Friendship and concepts
We have already posted and explored the concepts of friendship in Aristotle for pleasure, for interest and true friendships, we also highlight the difference between the partner and the neighbor (Paul Ricoeur’s text) where in the first case there is only interest and once the friendship is over closes or diminishes.
What we want to explore a little bit now is what it means in an individualistic world and where interest reigns, what is the concepts of friendship and friend.
In another perspective, in which Deleuze and Guattari go so far as to say that the friend and friendship are “absent” concerns in philosophical thought, and the book “A friendship de Maurice Blachot” is mentioned as a rare exception, but there is already at the base of this discourse a clear distinction between friend and friendship.

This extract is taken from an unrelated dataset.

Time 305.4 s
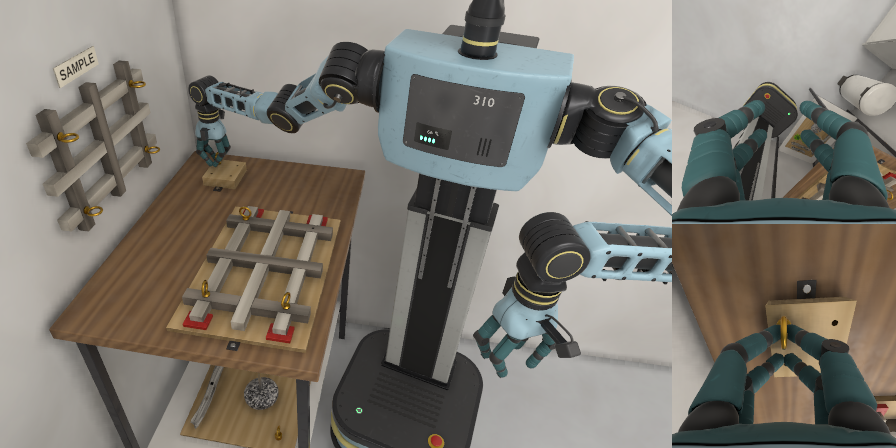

So the philosopher is a “friend” of wisdom (philos-friend and sophia-wisdom), but there is a compulsory obligation due to “friendship” being the object of this relationship, and thus only these friends could participate in the friendship, that is, there is a requirement of wisdom.
The basis of this concept is in the “gaze” of a so-called “sage”, so they are concepts within each one, they are the eyes or look of each one on another person, but this look is a sensation that does not come from the eyes of the senses or of personal feelings, so they are a nobody’s gaze, a demand for observation, a selfie that must be seen by another.
But how can you be a friend while being nobody? This question makes more sense when it comes to a dimension in a highly differentiable plane, and thus it can be seen in certain historical, political and even religious contexts, where each thinker is taken individually as having a “look” of sage, or of pretended wisdom.
One can illustrate with Guattari and Deleuze himself, and thus we can divide friendship into concepts of different contexts: the Greek, the Nietzschean, the Heideggerian and the Focaultian.
Such an inquiry aims to explore the territory of friendship as a concept, because if, as we said, it is a highly differentiable dimension or plane, then it can be detected in certain historical periods or even in each thinker taken individually. We will then try to define and illustrate, from the elements that we have just lent to Deleuze and Guattari, in a way appropriate to the extension of this article, four types of friendship of the concept, the Greek, the Nietzschean, the Heideggerian and the Foucaultian, but it’s just a rhetorical exercise.
It can be worthwhile as an exercise in thought, friendship is simple and there can be, and there are, among simple people with little book culture, and there may not be among “cults”.
I venture to say that there is more true friendship between simple people, than Heidegger says in his Forest Path in which he lives with very simple people.